Los noventa fueron el momento estrella de la belleza desviada. Marcó un antes y un después el desfile de Prada P/V 1996, Banal Eccentricity. En pleno auge del grunge y el heroin chic, la premio Pulitzer Robin Givhan dio su veredicto en The Washington Post con este titular de 1996: Ugly is in. O sea, “lo feo se lleva”. Culpaba de legitimarlo a Miuccia Prada, una diseñadora con sonrisa de Mona Lisa que jamás se disculpa por aquello en lo que cree. Afirmaba Givhan: “La fealdad está en todas partes. El colmo de la elegancia es parecer oprimido, pobre, desfavorecido. Se ha convertido en una forma de estar a la moda sin parecer superficial. Es el tipo de ropa que llevan las personas que quieren decir al mundo de que no les importan las tendencias, sino que son intelectuales y complejas”.
Para el periodista Alexander Fury esa colección provocó un cambio en la moda análogo al New Look de Christian Dior de 1947. Las modelos que la defendían en la pasarela -Kate Moss, Stella Tennant, Kristen McMenamy, Trish Goff- eran desgarbadas, asexuales, indiferentes, con una mirada hostil. De haber existido ya las redes sociales, el body shaming hubiera sido brutal, como lo es hoy con todo lo que escapa de lo normativo, como la belleza armenia de Armine Harutyunyan o las cejas de Sophia Hadjipanteli.
La perfección inalcanzable de las revistas de moda e Instagram ha creado una ola de simpatía hacia lo imperfecto, como demostró el normcore y su apología de lo cotidiano o gags pop como el de las humildes zapatillas Lidl, con un precio de 19 € y revendidas luego por más de 1000 €. El éxito de un producto se ha vuelto tan incontrolable como la viralización de un meme: a veces salta la chispa y otras no, y nadie puede controlarlo. ¿Ayuda el hecho de que sea memorizable, cartoonesco y divertido? Pues claro, y las marcas lo saben.
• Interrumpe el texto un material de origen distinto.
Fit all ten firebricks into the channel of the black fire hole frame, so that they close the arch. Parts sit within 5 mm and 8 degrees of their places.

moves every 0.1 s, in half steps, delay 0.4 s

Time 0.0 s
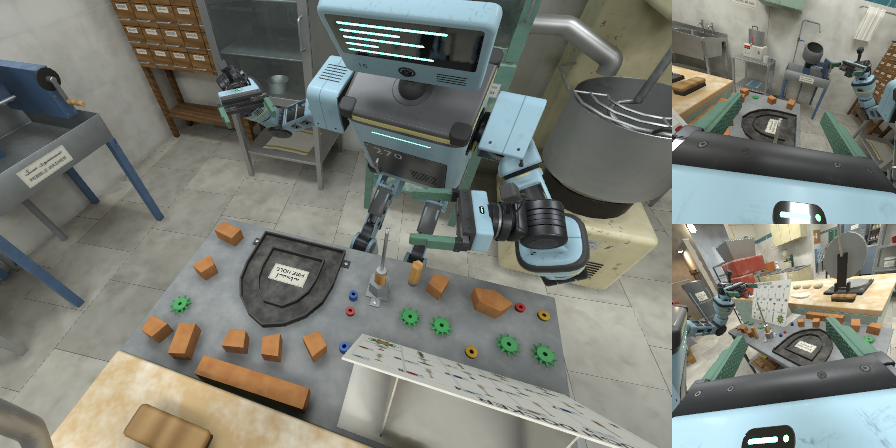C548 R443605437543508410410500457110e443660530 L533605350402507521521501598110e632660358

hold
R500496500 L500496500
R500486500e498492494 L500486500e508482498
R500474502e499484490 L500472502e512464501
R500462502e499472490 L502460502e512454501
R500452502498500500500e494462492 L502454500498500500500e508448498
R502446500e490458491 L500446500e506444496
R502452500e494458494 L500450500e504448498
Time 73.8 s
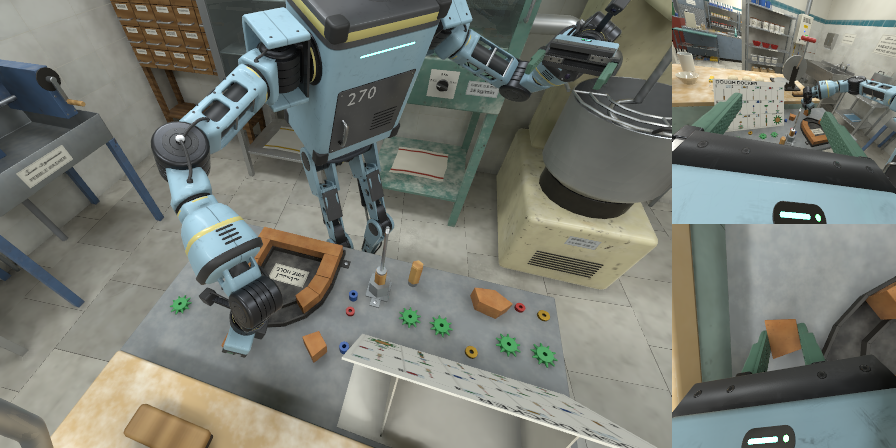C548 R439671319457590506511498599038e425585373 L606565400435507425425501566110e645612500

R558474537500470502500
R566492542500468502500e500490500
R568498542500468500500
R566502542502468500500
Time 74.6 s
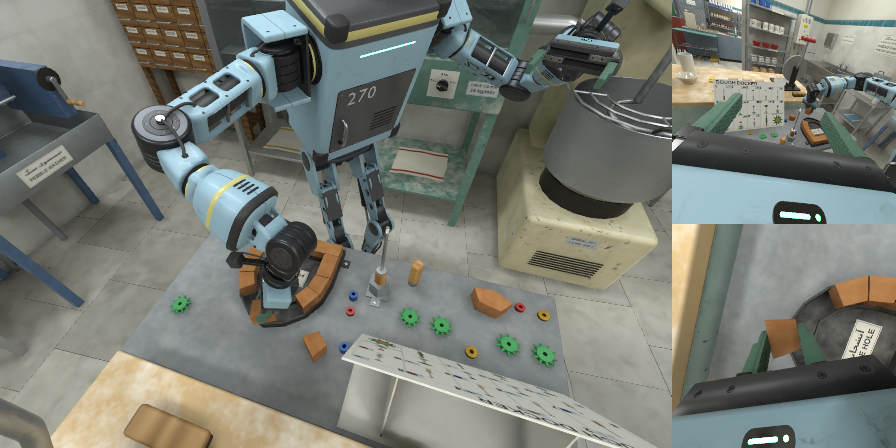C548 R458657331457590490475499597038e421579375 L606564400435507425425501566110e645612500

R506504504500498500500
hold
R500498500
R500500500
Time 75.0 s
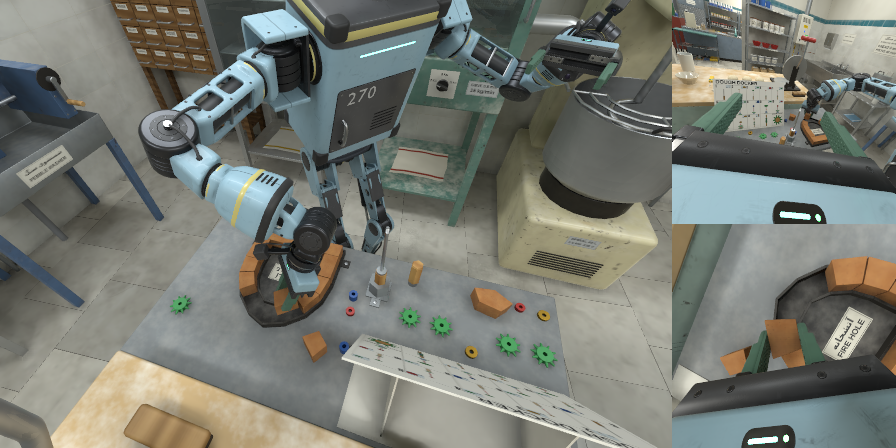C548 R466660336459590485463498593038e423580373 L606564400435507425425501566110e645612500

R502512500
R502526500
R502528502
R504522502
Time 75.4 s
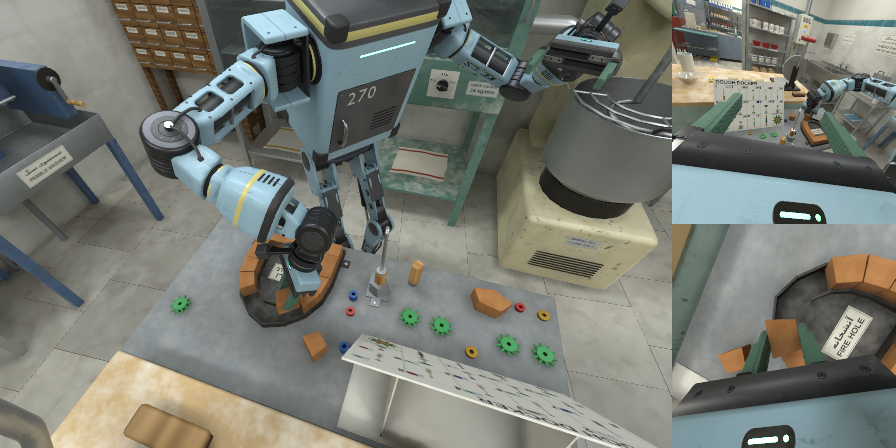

Lo feo continúa redefiniendo las posibilidades de la moda. Priorizando el concepto experimental frente al proceso impecable se puede llegar a lugares mucho más interesantes. La catedrática de Estética Maddalena Mazzocut-Mis explica en Domus que “el papel de la fealdad es abrirnos los ojos y, si es posible, hacernos pensar. Atribuir un valor positivo a la fealdad ha sido el mayor reto de la filosofía. El arte ha visto su valor profanador y provocador; la filosofía ha meditado sobre esta categoría. La sociedad, en cambio, va muy por detrás. El mundo está despertando poco a poco, comprendiendo que la verdadera revolución es simplemente aceptar·. También distingue lo feo de lo kitsch: “El kitsch es un lugar seguro, fácil y trivial. La fealdad no es un juego, y siempre implica posicionarse”.
Lo dijo Umberto Eco en su Historia de la fealdad: lo feo siempre es circunstancial. Lo que hoy nos parece tremendo podría resultar atractivo al gusto de mañana, porque nada se libra de las cotizaciones del mundo. La fealdad —igual que la mediana edad, la celulitis o el desamor— no es un problema a ser resuelto. Existe, pide su espacio, necesita hacer su camino. Y tiene mucho que enseñarnos.